Estratégia da redução ao absurdo: O objetivo aqui é elevar o argumento do oponente ao extremo do absurdo. Embora pareça muito com a estratégia do espantalho, a redução ao absurdo preserva o núcleo argumentativo do oponente, mas retira consequências extremas.
Joana: Todas as pessoas tem o direito à liberdade de expressão, sendo um princípio importante em nossa democracia liberal
Sérgio: Então você defende um mundo onde todos falam o que quiser? Um mundo em que todos xingam todos, pais insultam filhos, filhos insultam mães?
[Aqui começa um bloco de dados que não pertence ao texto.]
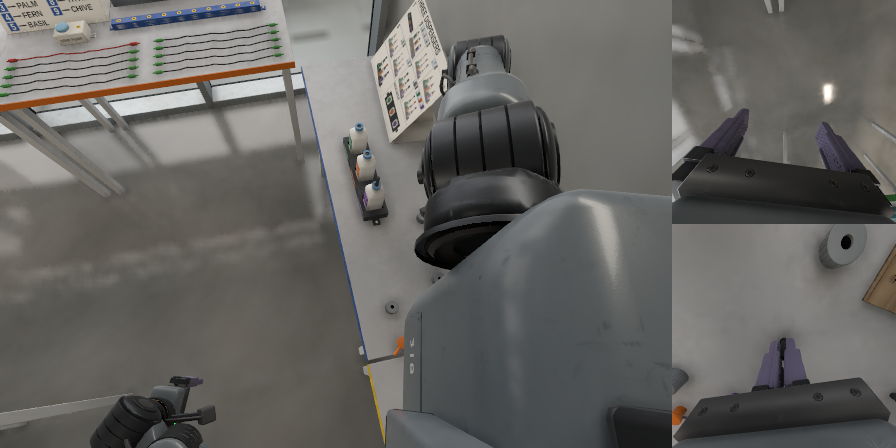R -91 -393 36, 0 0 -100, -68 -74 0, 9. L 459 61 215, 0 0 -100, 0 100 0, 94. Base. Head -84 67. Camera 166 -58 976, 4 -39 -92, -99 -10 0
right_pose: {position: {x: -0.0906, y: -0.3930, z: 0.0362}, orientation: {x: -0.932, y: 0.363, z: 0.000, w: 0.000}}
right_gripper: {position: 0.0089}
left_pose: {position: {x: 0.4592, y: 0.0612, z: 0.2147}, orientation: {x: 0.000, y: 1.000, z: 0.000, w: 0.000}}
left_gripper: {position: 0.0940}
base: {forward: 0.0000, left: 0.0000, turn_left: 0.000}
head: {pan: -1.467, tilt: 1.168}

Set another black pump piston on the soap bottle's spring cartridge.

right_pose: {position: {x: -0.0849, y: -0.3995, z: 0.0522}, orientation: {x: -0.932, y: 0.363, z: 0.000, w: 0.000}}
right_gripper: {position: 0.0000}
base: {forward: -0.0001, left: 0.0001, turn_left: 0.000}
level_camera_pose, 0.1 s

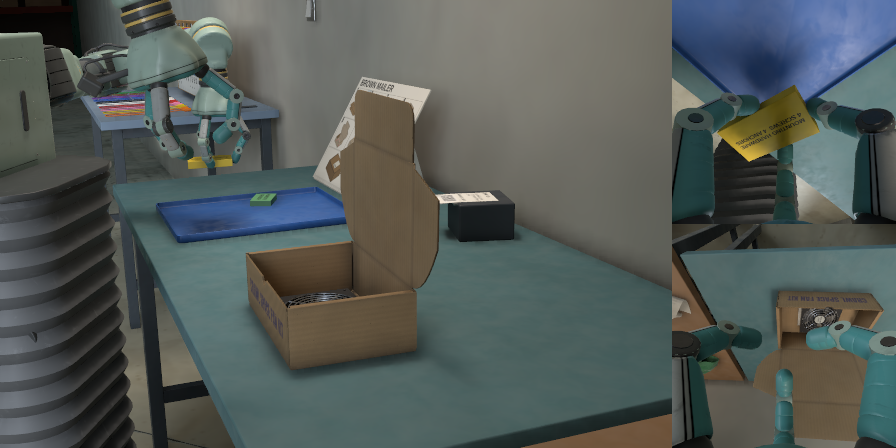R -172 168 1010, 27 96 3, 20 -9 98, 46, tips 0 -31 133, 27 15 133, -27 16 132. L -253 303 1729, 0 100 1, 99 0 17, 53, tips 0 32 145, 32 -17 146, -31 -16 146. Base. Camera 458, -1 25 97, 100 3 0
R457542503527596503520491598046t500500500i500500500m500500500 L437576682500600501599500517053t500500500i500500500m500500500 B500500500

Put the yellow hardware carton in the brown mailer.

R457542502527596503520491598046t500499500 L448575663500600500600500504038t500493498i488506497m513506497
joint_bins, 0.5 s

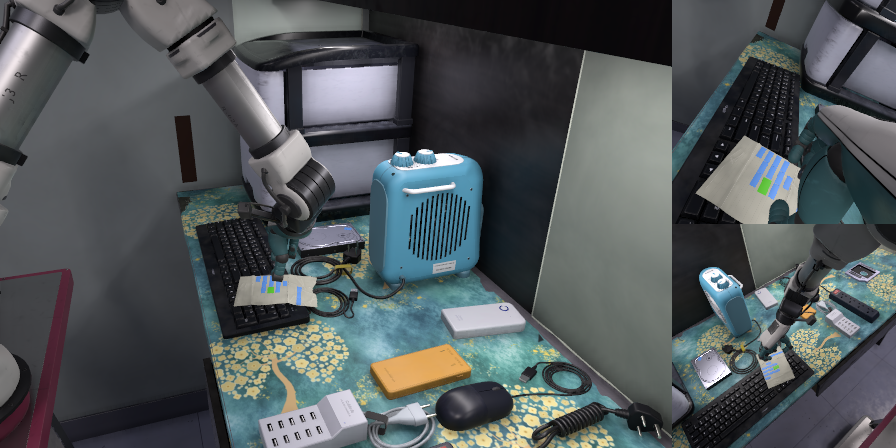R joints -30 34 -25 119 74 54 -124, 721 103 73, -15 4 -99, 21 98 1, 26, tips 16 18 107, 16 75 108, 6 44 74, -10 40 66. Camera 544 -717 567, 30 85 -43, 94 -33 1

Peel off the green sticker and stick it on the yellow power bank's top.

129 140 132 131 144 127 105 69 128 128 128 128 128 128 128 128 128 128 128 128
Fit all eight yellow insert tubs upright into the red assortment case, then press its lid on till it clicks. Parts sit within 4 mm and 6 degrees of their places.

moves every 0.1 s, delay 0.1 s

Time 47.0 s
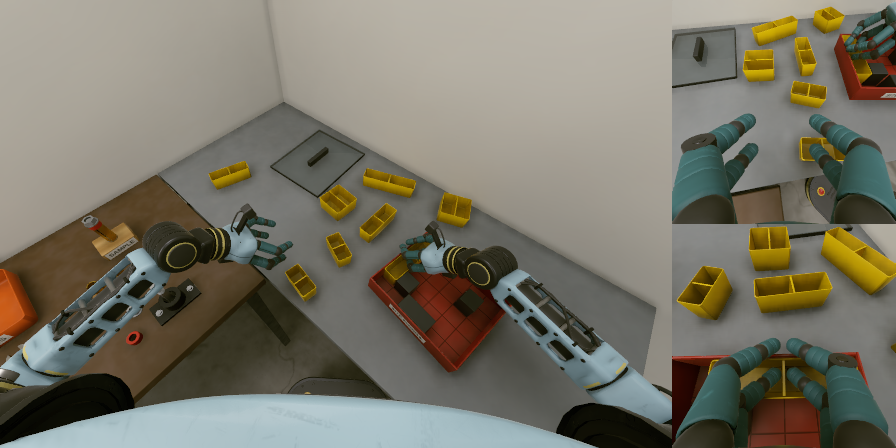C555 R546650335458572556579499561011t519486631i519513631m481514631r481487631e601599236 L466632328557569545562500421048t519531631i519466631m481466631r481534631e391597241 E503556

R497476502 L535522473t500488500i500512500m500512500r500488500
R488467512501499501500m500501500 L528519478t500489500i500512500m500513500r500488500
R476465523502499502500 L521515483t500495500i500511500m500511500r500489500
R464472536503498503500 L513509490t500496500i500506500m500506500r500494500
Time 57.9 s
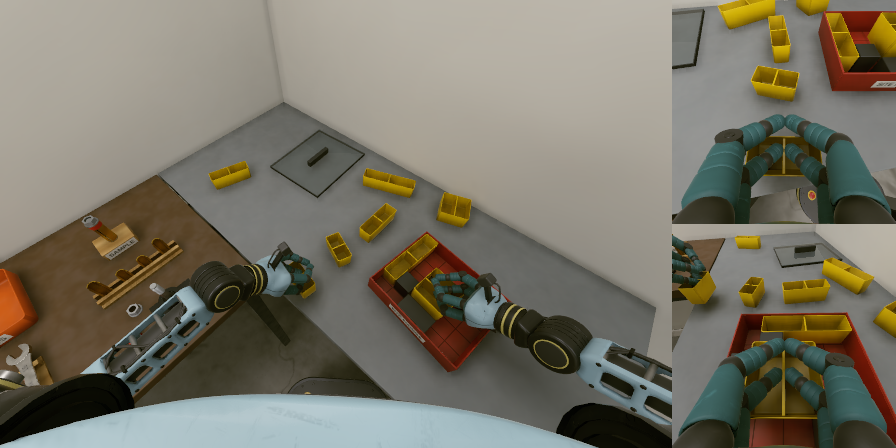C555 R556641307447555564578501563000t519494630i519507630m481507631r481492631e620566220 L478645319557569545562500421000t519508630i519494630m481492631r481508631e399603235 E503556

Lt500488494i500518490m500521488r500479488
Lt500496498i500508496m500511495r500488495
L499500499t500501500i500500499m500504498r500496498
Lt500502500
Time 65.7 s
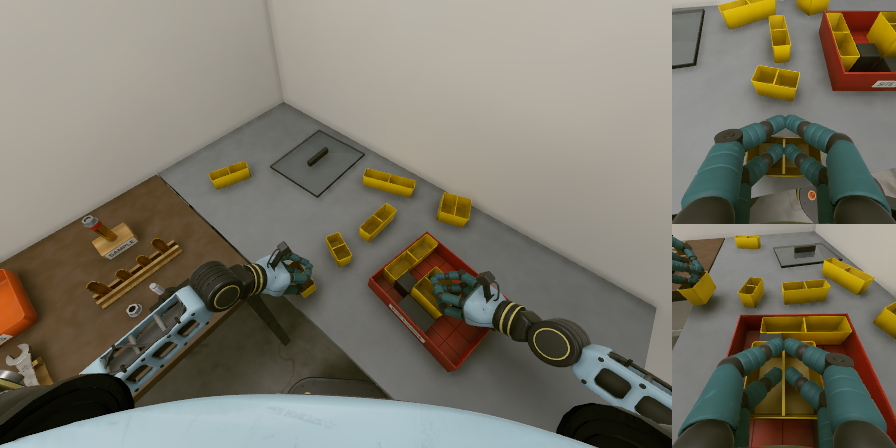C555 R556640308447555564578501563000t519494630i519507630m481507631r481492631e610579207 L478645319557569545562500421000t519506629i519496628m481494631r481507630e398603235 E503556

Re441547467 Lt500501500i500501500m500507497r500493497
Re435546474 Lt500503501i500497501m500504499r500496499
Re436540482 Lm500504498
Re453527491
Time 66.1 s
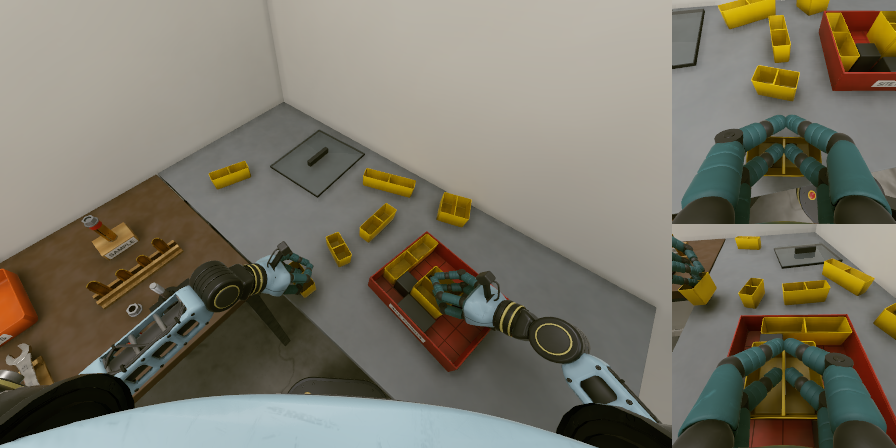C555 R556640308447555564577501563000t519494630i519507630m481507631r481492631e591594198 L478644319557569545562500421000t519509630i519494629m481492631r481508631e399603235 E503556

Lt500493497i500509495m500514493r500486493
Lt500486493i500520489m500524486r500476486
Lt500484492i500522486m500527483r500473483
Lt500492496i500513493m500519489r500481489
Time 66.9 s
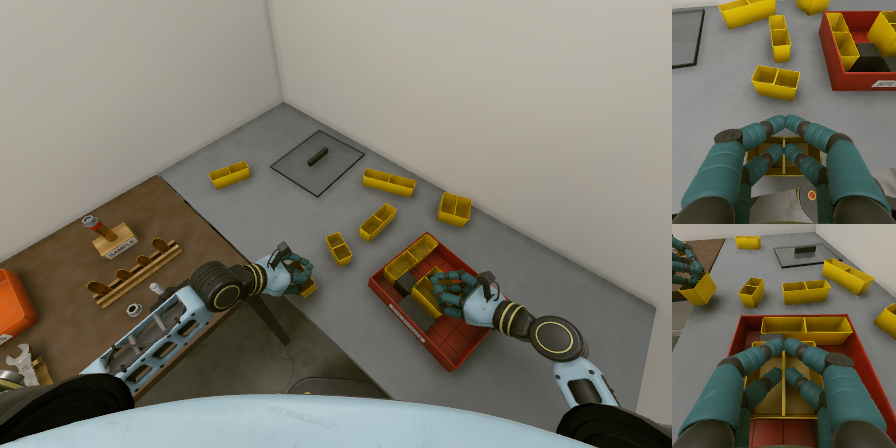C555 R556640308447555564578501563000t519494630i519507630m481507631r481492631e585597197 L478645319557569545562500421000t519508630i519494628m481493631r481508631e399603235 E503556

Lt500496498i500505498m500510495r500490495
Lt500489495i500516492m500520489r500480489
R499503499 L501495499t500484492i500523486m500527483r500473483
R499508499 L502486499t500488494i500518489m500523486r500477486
É isso que você quer?
Estratégia do apelo à ignorância: Aqui o interlocutor sustenta um argumento como óbvio e válido, já que o adversário não possui uma prova contrária disponível.
Joana: A TPM é uma construção social criada por uma sociedade machista.
Sérgio: Eu discordo.
Joana: Mas você conhece algum estudo que prove o contrário?
Sérgio: Não consigo pensar em nenhum agora.
Joana: Logo, eu estou certa.
Como disse no começo desse ensaio, essas estratégias são como sintomas, modalidades de corpo que podem afetar qualquer um, principalmente quando estamos em risco, quando faltam ferramentas argumentativas ou até mesmo emocionais. "Como achar uma saída, como evitar tudo isso?", pergunta você, curioso. É preciso ter cuidado, o máximo que conseguimos, afinal não é essa a nossa meta, ou seja, a construção de um campo democrático e diverso? Se essas estratégias continuam em jogo, a própria democracia permanece em risco, já que o outro é sempre considerado como um pretexto em meu tabuleiro argumentativo, um simples efeito. Como já deve ter ficado claro, isso não é justo com ele ou com você mesmo. Em um mundo de polarizações e ódios, precisamos de uma estrutura de linguagem mais adequada, mais horizontal, menos pretensiosa. Eu sei que não é fácil, eu entendo completamente a dificuldade, mas é necessário. Mais do que nunca precisamos aprender a conversar e a ouvir um tipo de outro que não sou, que não é como eu, mas tem sua própria trajetória.